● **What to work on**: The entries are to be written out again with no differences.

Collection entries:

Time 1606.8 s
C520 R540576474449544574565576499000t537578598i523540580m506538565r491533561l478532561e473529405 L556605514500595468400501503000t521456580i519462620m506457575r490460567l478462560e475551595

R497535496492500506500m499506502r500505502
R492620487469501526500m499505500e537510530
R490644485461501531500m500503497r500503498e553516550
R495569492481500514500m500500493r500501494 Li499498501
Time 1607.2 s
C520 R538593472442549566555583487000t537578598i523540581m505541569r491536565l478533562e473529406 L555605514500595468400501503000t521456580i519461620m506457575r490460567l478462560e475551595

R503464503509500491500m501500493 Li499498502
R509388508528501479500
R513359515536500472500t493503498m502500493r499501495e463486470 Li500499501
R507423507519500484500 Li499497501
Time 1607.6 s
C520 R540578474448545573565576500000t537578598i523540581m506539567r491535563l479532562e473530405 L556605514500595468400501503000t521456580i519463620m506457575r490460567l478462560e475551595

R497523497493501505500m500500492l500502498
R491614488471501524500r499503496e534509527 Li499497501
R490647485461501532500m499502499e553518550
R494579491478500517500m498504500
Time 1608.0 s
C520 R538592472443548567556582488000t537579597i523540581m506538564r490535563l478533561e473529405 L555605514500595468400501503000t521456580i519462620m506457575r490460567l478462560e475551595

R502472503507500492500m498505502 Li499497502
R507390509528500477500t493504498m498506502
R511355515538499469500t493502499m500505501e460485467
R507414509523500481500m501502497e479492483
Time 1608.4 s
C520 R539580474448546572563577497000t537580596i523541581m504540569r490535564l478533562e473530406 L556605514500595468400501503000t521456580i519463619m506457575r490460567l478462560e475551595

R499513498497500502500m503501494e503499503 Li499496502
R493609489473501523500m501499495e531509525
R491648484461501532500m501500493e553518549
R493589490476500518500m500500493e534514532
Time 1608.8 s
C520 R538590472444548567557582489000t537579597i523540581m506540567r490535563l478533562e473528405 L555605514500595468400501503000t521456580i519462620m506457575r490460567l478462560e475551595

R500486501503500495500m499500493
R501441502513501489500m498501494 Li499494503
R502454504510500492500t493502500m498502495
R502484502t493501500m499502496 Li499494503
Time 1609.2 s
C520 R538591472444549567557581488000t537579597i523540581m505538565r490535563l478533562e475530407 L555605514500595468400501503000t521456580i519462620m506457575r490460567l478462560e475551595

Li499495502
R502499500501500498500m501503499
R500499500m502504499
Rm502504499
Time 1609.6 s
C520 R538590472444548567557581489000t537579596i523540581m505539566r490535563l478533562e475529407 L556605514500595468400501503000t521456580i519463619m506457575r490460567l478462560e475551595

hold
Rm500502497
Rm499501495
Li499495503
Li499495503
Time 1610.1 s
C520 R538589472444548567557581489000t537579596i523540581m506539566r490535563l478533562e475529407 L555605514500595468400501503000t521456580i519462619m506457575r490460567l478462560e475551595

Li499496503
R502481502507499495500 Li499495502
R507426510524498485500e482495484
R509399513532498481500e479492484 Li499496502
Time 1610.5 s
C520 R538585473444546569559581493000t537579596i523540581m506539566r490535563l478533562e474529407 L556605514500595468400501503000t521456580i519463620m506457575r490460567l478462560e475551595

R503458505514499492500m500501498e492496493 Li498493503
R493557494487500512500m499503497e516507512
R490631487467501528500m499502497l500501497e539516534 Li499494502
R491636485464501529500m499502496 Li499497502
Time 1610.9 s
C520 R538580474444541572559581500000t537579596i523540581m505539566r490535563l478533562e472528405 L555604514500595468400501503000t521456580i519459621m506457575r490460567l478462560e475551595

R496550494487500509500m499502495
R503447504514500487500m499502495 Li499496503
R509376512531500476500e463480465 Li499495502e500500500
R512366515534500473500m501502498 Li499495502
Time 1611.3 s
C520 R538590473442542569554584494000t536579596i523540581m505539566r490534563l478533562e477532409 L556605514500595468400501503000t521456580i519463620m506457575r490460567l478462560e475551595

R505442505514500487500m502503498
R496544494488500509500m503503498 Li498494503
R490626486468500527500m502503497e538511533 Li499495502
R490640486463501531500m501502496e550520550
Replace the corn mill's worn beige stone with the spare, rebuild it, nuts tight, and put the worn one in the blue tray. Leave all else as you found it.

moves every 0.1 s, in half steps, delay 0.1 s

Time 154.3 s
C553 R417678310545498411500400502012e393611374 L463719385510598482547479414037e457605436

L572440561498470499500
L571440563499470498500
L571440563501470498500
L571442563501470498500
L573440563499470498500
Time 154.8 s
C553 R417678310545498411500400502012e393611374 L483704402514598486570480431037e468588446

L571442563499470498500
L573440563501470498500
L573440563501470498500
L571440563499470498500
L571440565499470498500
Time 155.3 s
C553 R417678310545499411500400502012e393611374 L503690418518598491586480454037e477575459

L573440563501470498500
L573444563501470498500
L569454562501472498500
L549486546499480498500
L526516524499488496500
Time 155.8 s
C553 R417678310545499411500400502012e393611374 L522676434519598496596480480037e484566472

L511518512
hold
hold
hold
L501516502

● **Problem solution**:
Time 1606.8 s
C520 R540576474449544574565576499000t537578598i523540580m506538565r491533561l478532561e473529405 L556605514500595468400501503000t521456580i519462620m506457575r490460567l478462560e475551595

R497535496492500506500m499506502r500505502
R492620487469501526500m499505500e537510530
R490644485461501531500m500503497r500503498e553516550
R495569492481500514500m500500493r500501494 Li499498501
Time 1607.2 s
C520 R538593472442549566555583487000t537578598i523540581m505541569r491536565l478533562e473529406 L555605514500595468400501503000t521456580i519461620m506457575r490460567l478462560e475551595

R503464503509500491500m501500493 Li499498502
R509388508528501479500
R513359515536500472500t493503498m502500493r499501495e463486470 Li500499501
R507423507519500484500 Li499497501
Time 1607.6 s
C520 R540578474448545573565576500000t537578598i523540581m506539567r491535563l479532562e473530405 L556605514500595468400501503000t521456580i519463620m506457575r490460567l478462560e475551595

R497523497493501505500m500500492l500502498
R491614488471501524500r499503496e534509527 Li499497501
R490647485461501532500m499502499e553518550
R494579491478500517500m498504500
Time 1608.0 s
C520 R538592472443548567556582488000t537579597i523540581m506538564r490535563l478533561e473529405 L555605514500595468400501503000t521456580i519462620m506457575r490460567l478462560e475551595

R502472503507500492500m498505502 Li499497502
R507390509528500477500t493504498m498506502
R511355515538499469500t493502499m500505501e460485467
R507414509523500481500m501502497e479492483
Time 1608.4 s
C520 R539580474448546572563577497000t537580596i523541581m504540569r490535564l478533562e473530406 L556605514500595468400501503000t521456580i519463619m506457575r490460567l478462560e475551595

R499513498497500502500m503501494e503499503 Li499496502
R493609489473501523500m501499495e531509525
R491648484461501532500m501500493e553518549
R493589490476500518500m500500493e534514532
Time 1608.8 s
C520 R538590472444548567557582489000t537579597i523540581m506540567r490535563l478533562e473528405 L555605514500595468400501503000t521456580i519462620m506457575r490460567l478462560e475551595

R500486501503500495500m499500493
R501441502513501489500m498501494 Li499494503
R502454504510500492500t493502500m498502495
R502484502t493501500m499502496 Li499494503
Time 1609.2 s
C520 R538591472444549567557581488000t537579597i523540581m505538565r490535563l478533562e475530407 L555605514500595468400501503000t521456580i519462620m506457575r490460567l478462560e475551595

Li499495502
R502499500501500498500m501503499
R500499500m502504499
Rm502504499
Time 1609.6 s
C520 R538590472444548567557581489000t537579596i523540581m505539566r490535563l478533562e475529407 L556605514500595468400501503000t521456580i519463619m506457575r490460567l478462560e475551595

hold
Rm500502497
Rm499501495
Li499495503
Li499495503
Time 1610.1 s
C520 R538589472444548567557581489000t537579596i523540581m506539566r490535563l478533562e475529407 L555605514500595468400501503000t521456580i519462619m506457575r490460567l478462560e475551595

Li499496503
R502481502507499495500 Li499495502
R507426510524498485500e482495484
R509399513532498481500e479492484 Li499496502
Time 1610.5 s
C520 R538585473444546569559581493000t537579596i523540581m506539566r490535563l478533562e474529407 L556605514500595468400501503000t521456580i519463620m506457575r490460567l478462560e475551595

R503458505514499492500m500501498e492496493 Li498493503
R493557494487500512500m499503497e516507512
R490631487467501528500m499502497l500501497e539516534 Li499494502
R491636485464501529500m499502496 Li499497502
Time 1610.9 s
C520 R538580474444541572559581500000t537579596i523540581m505539566r490535563l478533562e472528405 L555604514500595468400501503000t521456580i519459621m506457575r490460567l478462560e475551595

R496550494487500509500m499502495
R503447504514500487500m499502495 Li499496503
R509376512531500476500e463480465 Li499495502e500500500
R512366515534500473500m501502498 Li499495502
Time 1611.3 s
C520 R538590473442542569554584494000t536579596i523540581m505539566r490534563l478533562e477532409 L556605514500595468400501503000t521456580i519463620m506457575r490460567l478462560e475551595

R505442505514500487500m502503498
R496544494488500509500m503503498 Li498494503
R490626486468500527500m502503497e538511533 Li499495502
R490640486463501531500m501502496e550520550
Replace the corn mill's worn beige stone with the spare, rebuild it, nuts tight, and put the worn one in the blue tray. Leave all else as you found it.

moves every 0.1 s, in half steps, delay 0.1 s

Time 154.3 s
C553 R417678310545498411500400502012e393611374 L463719385510598482547479414037e457605436

L572440561498470499500
L571440563499470498500
L571440563501470498500
L571442563501470498500
L573440563499470498500
Time 154.8 s
C553 R417678310545498411500400502012e393611374 L483704402514598486570480431037e468588446

L571442563499470498500
L573440563501470498500
L573440563501470498500
L571440563499470498500
L571440565499470498500
Time 155.3 s
C553 R417678310545499411500400502012e393611374 L503690418518598491586480454037e477575459

L573440563501470498500
L573444563501470498500
L569454562501472498500
L549486546499480498500
L526516524499488496500
Time 155.8 s
C553 R417678310545499411500400502012e393611374 L522676434519598496596480480037e484566472

L511518512
hold
hold
hold
L501516502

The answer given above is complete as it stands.